Ephésiens 1,1-14 ou Ephésiens 1,16-2,10

La Vierge silencieuse

Hélène Lubienska de Lenval

Le Silence à l’ombre de la Parole, p. 79s

De toutes les créatures humaines, aucune n’atteint d’aussi près la mesure de la stature du Christ que sa Mère, la Vierge Silencieuse. Or, c’est elle précisément que, pendant quatorze siècles, les chrétiens ont représentés, dans les Dormitions, sous la forme d’un petit poupon dans les bras de son Fils. Thème religieux parmi les plus beaux et les plus riches, qui a inspiré des mosaïques splendides ; il a été abandonné depuis qu’on a entouré la mort d’un appareil funèbre.

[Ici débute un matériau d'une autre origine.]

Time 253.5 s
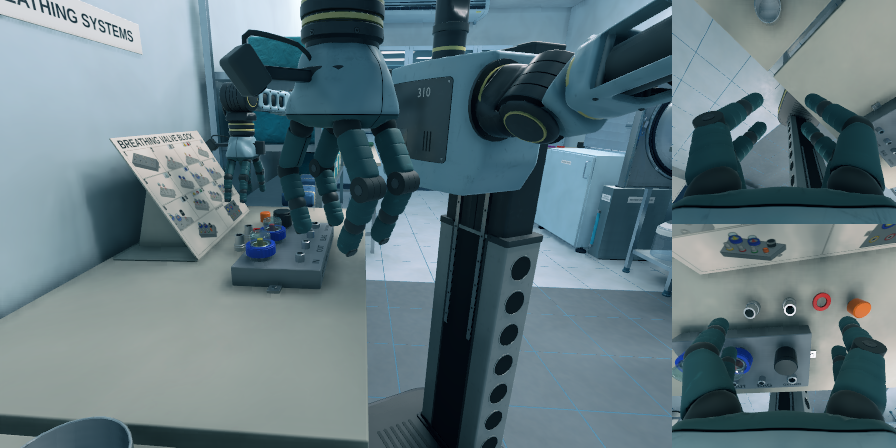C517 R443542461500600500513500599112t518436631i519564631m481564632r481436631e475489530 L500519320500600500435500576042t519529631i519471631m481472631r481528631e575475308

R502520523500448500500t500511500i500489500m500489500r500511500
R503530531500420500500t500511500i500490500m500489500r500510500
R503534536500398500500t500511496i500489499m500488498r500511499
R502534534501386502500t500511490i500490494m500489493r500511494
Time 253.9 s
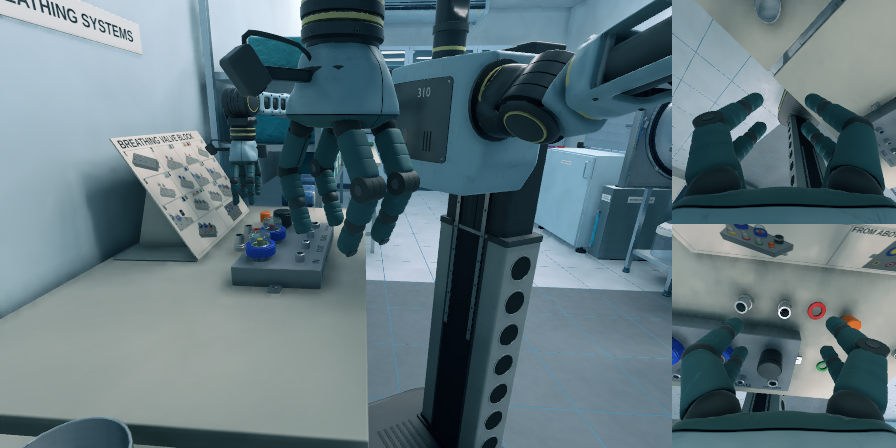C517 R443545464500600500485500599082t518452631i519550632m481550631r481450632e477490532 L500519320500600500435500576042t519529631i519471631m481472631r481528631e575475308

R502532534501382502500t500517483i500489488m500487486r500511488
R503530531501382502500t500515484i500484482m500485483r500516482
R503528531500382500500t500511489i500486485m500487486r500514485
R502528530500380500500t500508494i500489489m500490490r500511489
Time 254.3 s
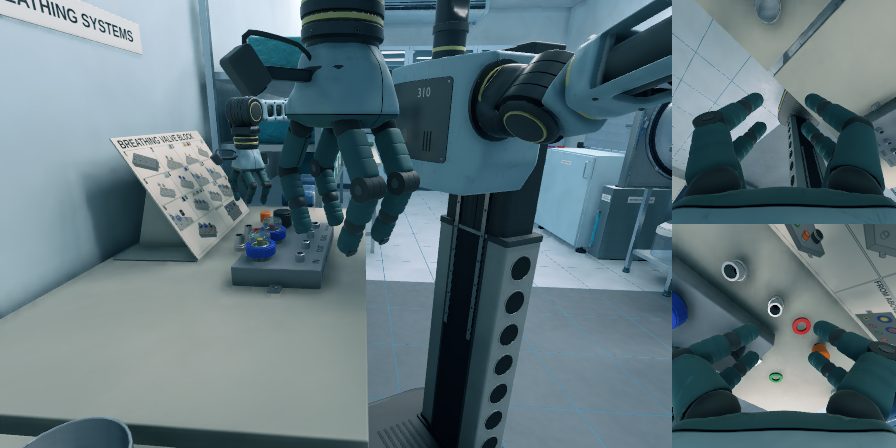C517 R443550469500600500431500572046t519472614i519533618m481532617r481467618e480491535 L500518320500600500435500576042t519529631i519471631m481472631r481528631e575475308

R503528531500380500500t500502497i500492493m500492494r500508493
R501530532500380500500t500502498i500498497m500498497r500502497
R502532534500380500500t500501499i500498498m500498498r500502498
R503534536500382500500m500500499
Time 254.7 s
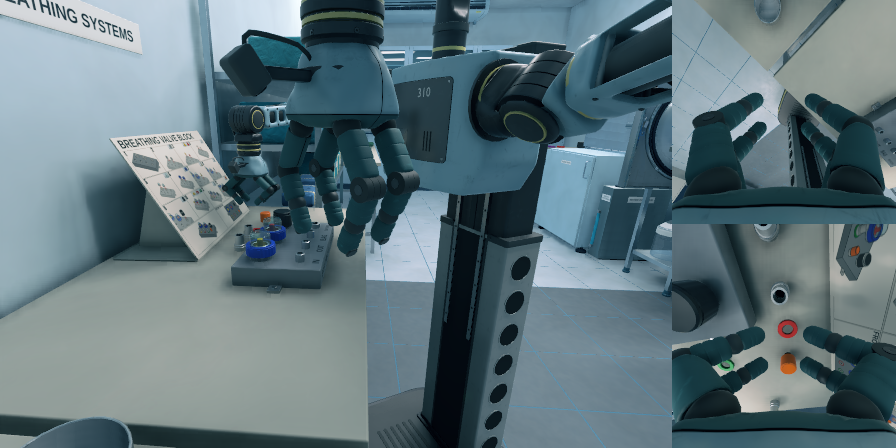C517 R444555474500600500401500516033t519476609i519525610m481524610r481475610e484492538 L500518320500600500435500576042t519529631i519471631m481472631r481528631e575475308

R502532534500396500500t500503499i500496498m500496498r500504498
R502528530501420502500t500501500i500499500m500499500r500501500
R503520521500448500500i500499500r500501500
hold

Pour les chrétiens d’autrefois, mourir, c’était naître à la Vie Eternelle, et le jour de la mort était appelé naissance. Quand l’heure de la délivrance eut sonné pour la Vierge, le Christ vint au-devant d’Elle, et selon la délicieuse expression de Jacques de Voragine : L’âme de la Mère s’élança dans les bras de son Fils. Il la tenait serrée sur son cœur, comme jadis elle l’avait tenu. Il venait accomplir en Elle la promesse que Dieu avait faite aux Elus par la bouche d’Isaïe : Vous serrez allaités et portés sur les bras et caressés sur les genoux, comme un homme que sa mère console.

Devenir petits enfants dans les bras de Dieu, voilà le terme de la croissance spirituelle.

La maturité spirituelle peut donc être envisagée de deux manières : soit comme terme de croissance, achèvement triomphal, selon le symbolisme de saint Paul, soit comme transformation et repos selon le thème de l’Evangile, du psaume 131 et d’Isaïe, thème si joliment repris dans les Dormitions. Images apparemment contradictoires puisque l’une nous demande de quitter l’enfance, et l’autre d’y retourner, images en réalité complémentaires, car la maturité spirituelle est, d’une part, conformité au Christ, ce qui demande bien des luttes et des détachements, mais, d’autre part, elle est aussi union à Dieu dans la paix, le silence et l’abandon.

S’il est bon de regarder le monde visible comme une image du monde invisible, il ne faut pas oublier que parfois, tel est le reflet des montagnes dans le lac, l’image est renversée.